To determine whether there is a functional interaction between miR-155 and AID, the authors generated transgenic mice expressing an Aicda transgene that contained a mutated miR-155 target site and that was tagged with green fluorescent protein (mutant Aicda mice). Following in vitro stimulation with LPS and IL-4, AID was more rapidly induced and its level of expression was higher in splenic B cells from mutant Aicda mice than in cells from control mice. In addition, increased CSR was observed in B cells from Aicda mutant mice crossed with Aicda−/− mice (to exclude the contribution of endogenous AID) following stimulation. So, the data show that miR-155 directly regulates the quantitative and temporal expression of AID in B cells. These observations were confirmed in vivo and further analysis revealed that the disruption of the interaction between miR-155 and Aicda in mutant mice resulted in impaired affinity maturation of B cells.
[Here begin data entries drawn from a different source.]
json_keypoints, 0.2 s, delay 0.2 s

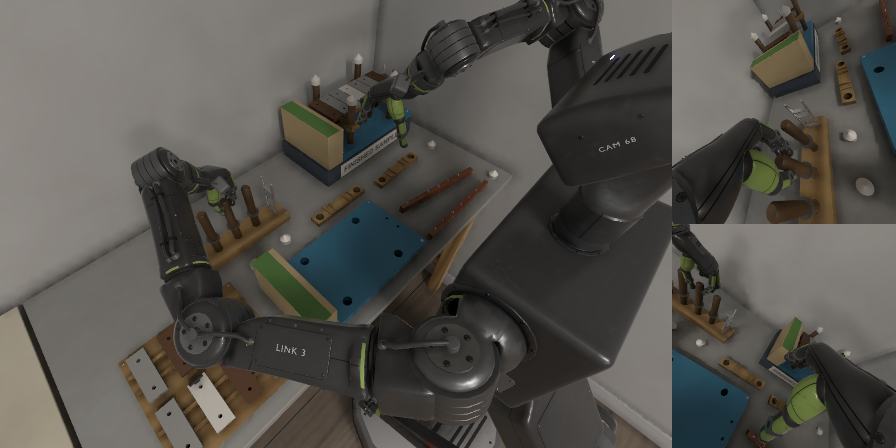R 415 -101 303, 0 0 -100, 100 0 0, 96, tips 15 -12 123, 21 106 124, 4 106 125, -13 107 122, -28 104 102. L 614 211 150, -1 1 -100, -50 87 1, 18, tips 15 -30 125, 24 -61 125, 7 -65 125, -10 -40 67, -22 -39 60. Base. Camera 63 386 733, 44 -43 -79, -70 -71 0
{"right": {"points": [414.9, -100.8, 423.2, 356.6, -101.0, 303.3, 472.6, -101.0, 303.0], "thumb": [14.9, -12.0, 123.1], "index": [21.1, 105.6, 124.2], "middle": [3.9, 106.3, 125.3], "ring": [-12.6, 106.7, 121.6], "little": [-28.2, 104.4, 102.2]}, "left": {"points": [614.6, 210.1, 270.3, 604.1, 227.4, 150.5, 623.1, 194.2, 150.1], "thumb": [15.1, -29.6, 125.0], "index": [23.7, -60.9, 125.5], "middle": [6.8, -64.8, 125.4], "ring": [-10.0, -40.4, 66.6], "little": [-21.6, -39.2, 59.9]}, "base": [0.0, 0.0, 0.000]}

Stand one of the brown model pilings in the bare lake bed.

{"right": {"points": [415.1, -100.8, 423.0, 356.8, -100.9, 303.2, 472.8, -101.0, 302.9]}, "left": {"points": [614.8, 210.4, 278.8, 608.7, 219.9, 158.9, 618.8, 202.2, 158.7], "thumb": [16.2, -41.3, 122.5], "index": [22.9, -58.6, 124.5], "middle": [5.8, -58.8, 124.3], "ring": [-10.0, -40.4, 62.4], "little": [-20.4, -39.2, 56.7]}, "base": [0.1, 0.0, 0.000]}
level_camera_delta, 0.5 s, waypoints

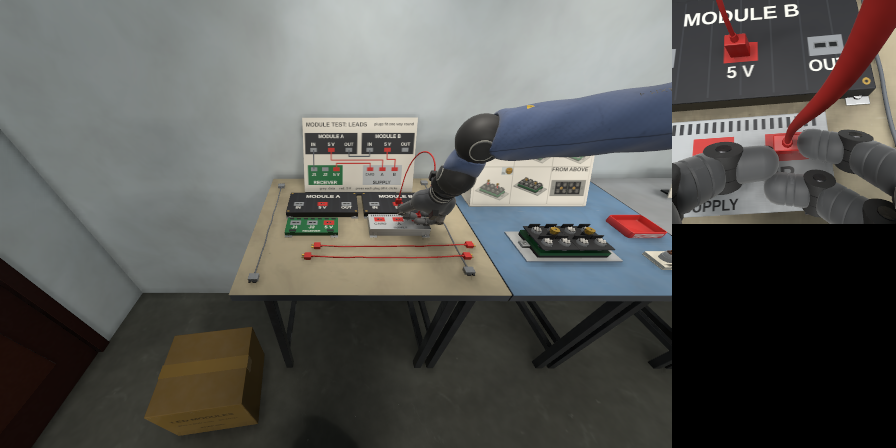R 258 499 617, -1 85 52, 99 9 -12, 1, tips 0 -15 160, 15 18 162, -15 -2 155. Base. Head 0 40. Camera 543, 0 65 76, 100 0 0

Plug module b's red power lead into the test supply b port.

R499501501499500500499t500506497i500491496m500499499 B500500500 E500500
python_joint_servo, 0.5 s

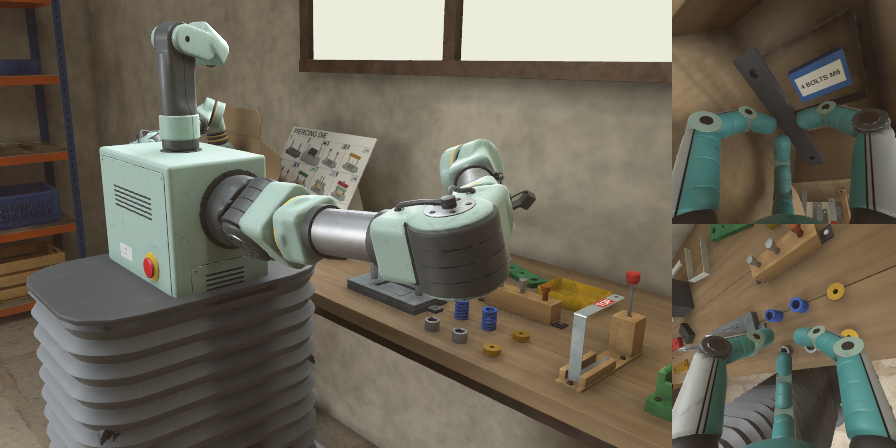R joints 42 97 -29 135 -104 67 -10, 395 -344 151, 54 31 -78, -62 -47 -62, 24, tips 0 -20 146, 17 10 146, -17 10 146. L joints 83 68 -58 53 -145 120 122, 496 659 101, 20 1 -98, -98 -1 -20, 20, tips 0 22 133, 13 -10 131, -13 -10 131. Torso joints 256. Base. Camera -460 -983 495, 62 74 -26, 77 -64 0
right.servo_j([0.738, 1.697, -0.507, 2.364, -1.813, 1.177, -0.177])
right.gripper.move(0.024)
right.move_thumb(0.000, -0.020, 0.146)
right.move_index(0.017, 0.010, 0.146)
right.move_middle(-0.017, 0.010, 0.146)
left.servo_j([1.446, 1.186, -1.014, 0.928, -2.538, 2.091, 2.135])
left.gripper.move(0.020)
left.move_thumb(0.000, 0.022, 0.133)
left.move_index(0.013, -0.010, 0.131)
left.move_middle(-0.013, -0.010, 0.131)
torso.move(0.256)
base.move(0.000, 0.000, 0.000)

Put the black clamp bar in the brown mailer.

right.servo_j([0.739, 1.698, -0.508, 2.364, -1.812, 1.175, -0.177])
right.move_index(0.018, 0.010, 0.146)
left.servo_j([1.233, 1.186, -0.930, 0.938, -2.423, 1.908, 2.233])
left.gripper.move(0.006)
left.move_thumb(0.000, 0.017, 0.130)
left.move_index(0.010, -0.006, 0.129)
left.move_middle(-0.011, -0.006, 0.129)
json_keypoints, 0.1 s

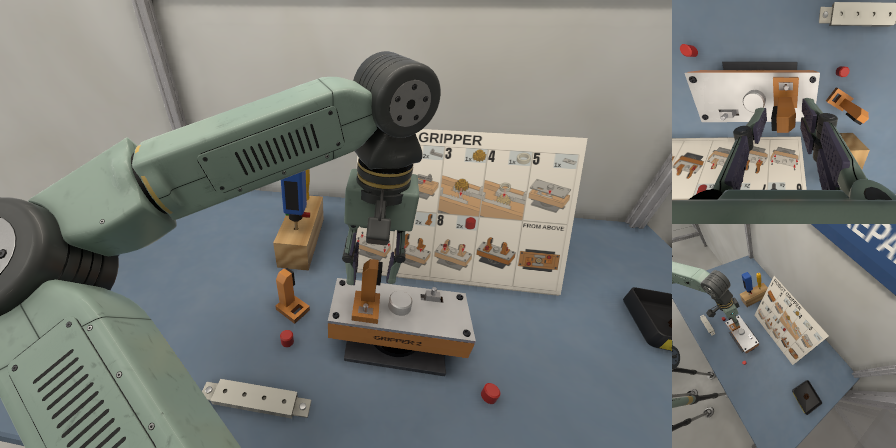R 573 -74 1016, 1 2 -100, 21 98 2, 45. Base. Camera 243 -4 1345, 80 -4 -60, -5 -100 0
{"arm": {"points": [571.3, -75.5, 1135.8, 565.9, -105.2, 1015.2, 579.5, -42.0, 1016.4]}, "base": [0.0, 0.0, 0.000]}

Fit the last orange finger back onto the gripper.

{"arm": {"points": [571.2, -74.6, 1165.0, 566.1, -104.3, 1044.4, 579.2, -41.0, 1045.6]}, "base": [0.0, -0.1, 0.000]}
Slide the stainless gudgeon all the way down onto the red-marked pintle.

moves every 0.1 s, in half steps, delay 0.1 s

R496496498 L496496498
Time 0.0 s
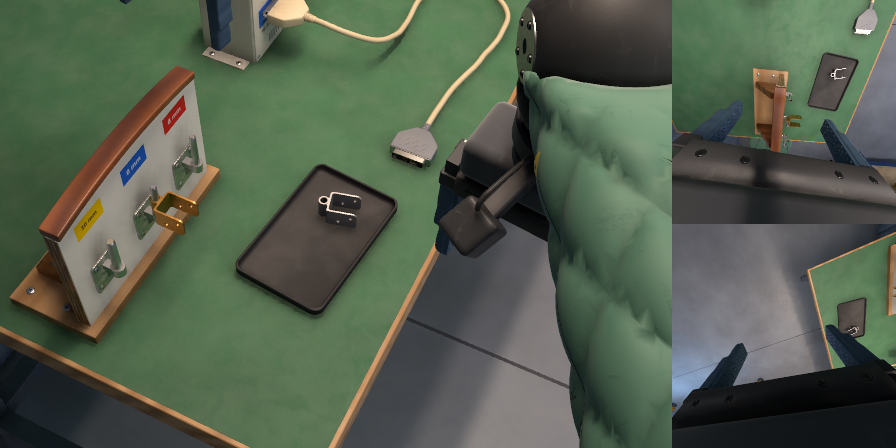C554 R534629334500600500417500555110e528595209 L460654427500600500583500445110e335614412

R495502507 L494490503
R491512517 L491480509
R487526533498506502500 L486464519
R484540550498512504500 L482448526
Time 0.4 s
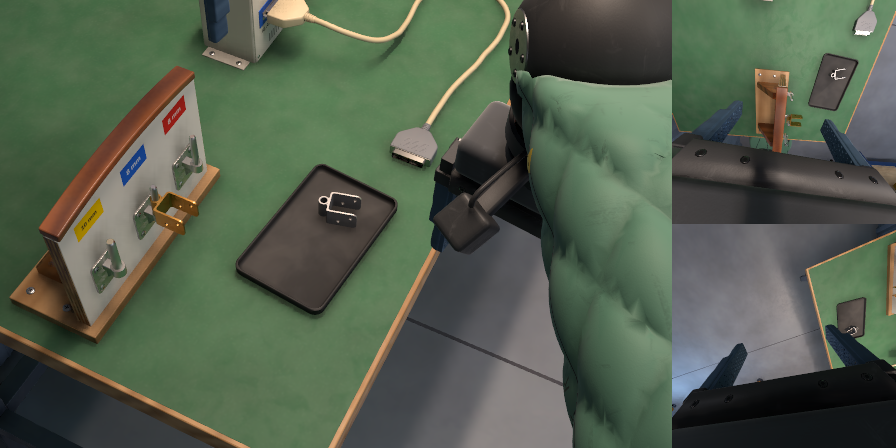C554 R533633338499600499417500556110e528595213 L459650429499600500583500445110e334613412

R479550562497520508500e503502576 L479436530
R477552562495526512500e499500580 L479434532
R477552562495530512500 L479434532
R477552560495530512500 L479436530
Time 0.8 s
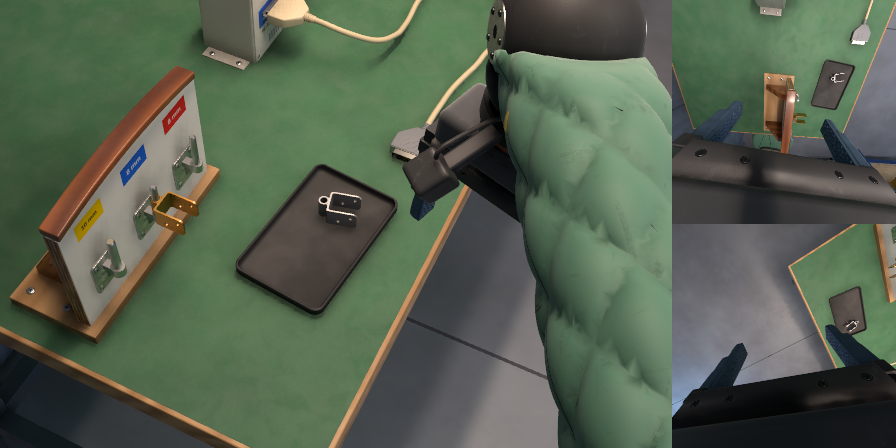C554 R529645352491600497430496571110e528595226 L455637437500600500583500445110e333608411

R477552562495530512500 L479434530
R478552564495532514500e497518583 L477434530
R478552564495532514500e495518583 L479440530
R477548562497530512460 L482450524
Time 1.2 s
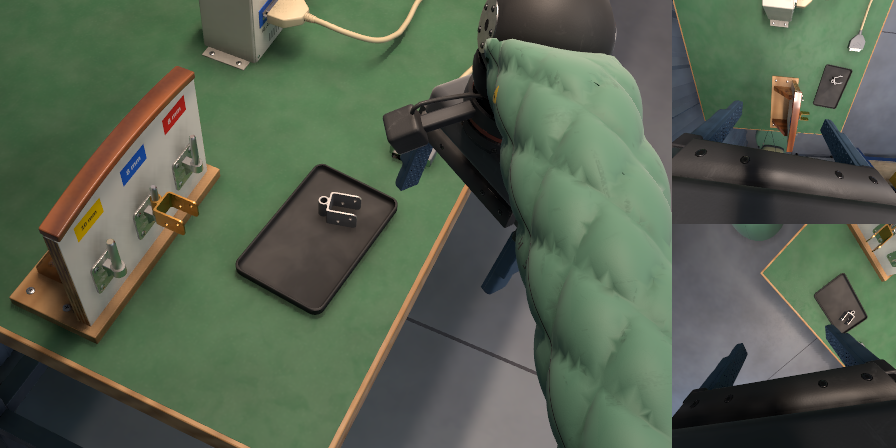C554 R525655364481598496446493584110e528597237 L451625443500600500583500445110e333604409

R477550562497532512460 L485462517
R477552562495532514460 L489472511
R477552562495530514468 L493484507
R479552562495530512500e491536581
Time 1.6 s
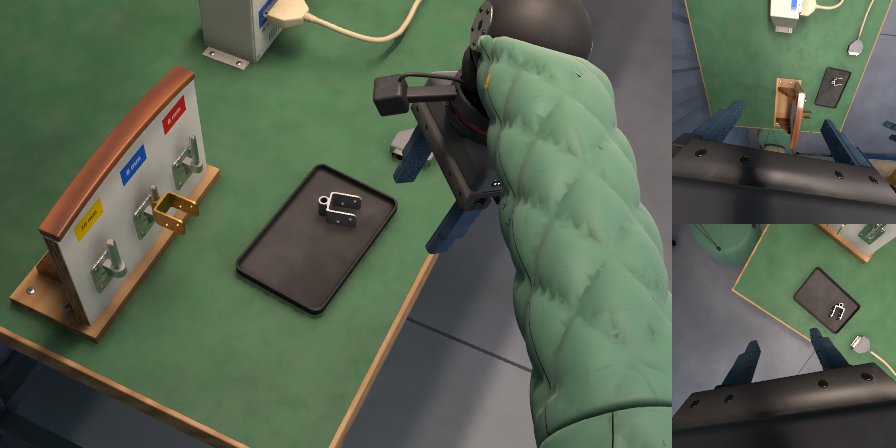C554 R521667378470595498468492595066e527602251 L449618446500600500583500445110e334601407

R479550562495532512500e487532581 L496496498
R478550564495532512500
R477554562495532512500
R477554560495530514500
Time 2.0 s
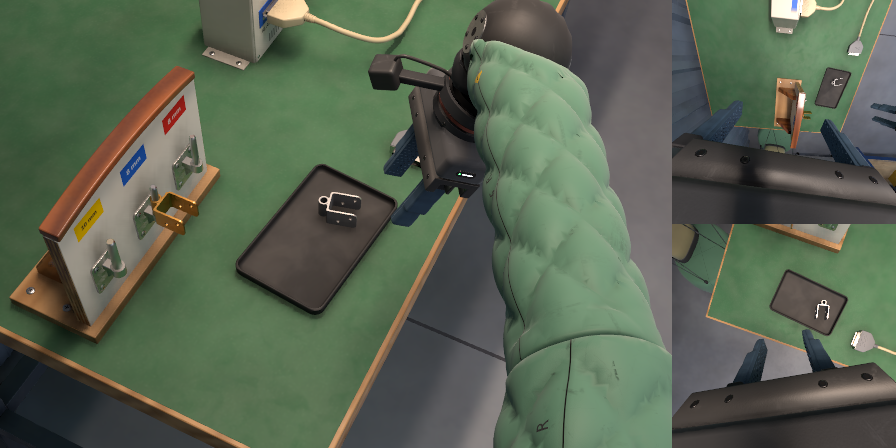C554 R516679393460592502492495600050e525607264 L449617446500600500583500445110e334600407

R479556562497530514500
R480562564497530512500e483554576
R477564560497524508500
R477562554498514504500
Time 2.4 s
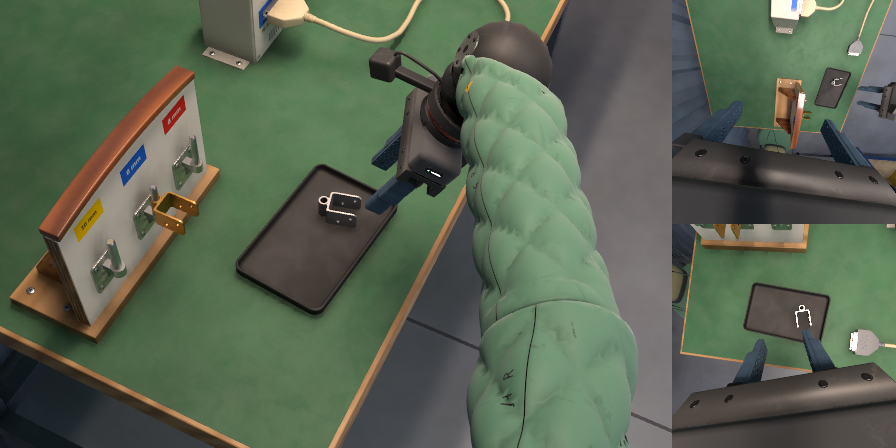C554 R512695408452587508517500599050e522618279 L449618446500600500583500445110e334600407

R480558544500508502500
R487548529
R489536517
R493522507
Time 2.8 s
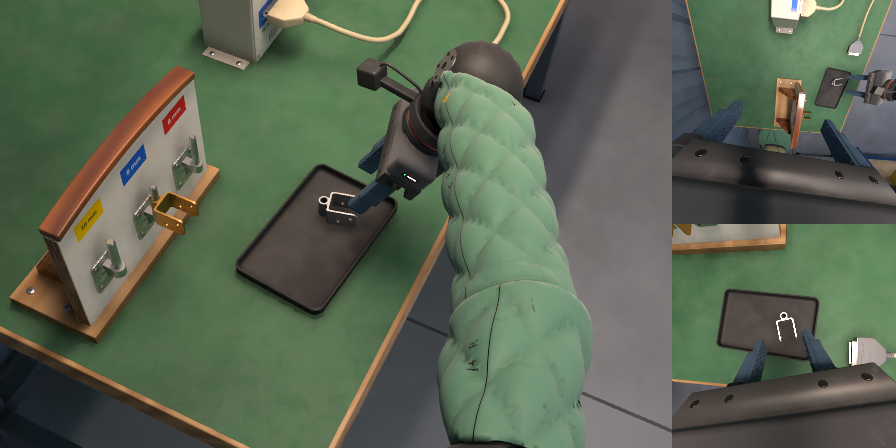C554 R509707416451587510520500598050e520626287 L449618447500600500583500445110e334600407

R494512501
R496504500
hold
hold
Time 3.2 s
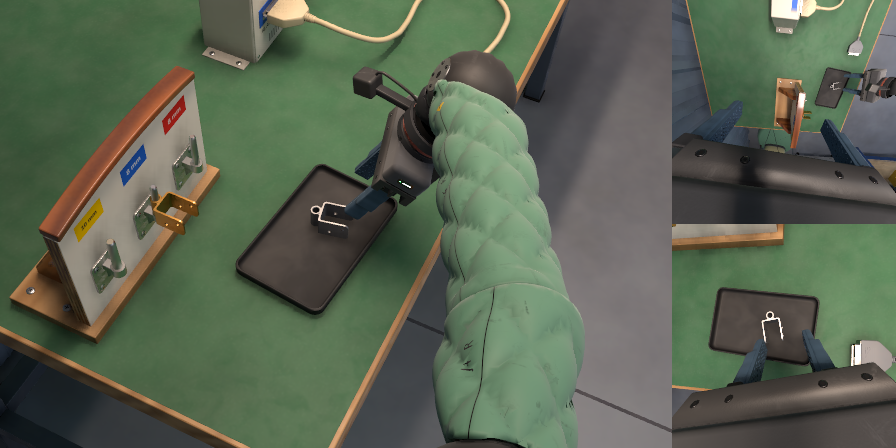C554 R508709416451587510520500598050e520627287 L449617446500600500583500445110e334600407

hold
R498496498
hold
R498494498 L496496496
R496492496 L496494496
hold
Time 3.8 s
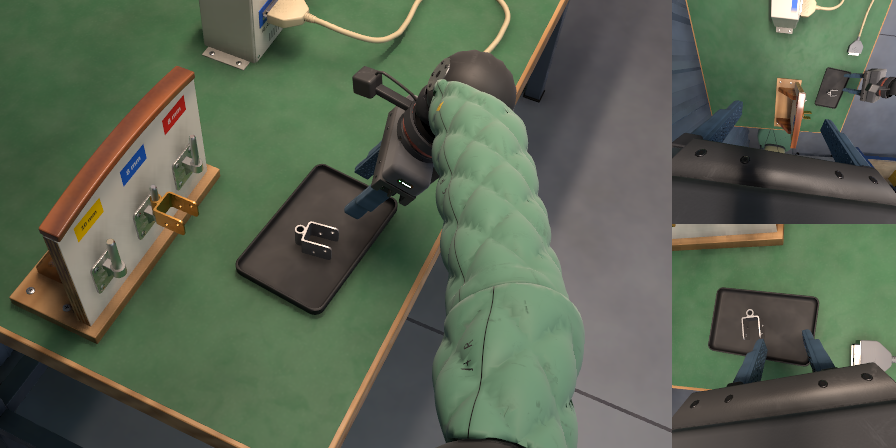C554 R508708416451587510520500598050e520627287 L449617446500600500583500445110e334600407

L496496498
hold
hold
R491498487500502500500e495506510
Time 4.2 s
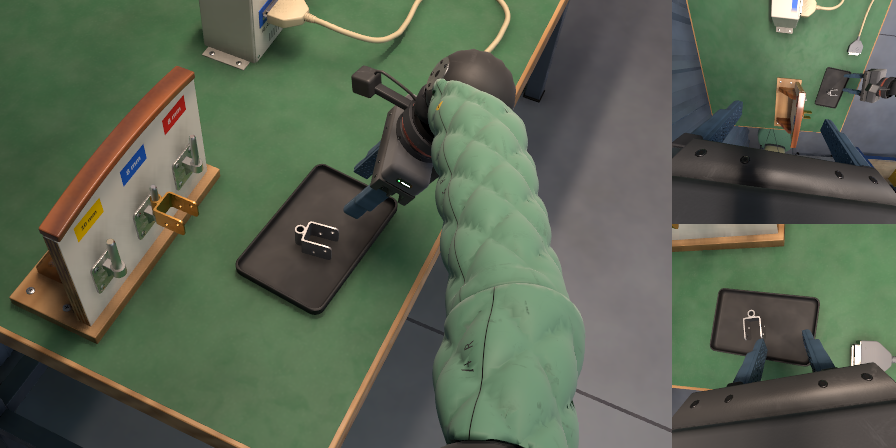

Dorsett et al. also generated mice in which the miR-155 target site in Aicda was mutated (Aicda155/+ mice) and these mice were then crossed with Aicda−/− mice to produce Aicda155/− mice. Similar to the results of Teng et al., the amount of AID expressed and the level of CSR was higher in B cells from Aicda155/− mice compared with those from Aicda+/− mice following stimulation with LPS and IL-4.
It is known that AID induces oncogenic chromosomal translocations between Myc and Igh, which are associated with Burkitt's lymphoma. The authors found that the frequency of Myc–Igh translocations was higher in Aicda155/− mice than Aicda+/− mice. In addition, the frequency of translocations was even higher in miR-155-deficient mice, indicating that miR-155 expression suppresses Myc–Igh translocations, at least in part, through the regulation of AID expression.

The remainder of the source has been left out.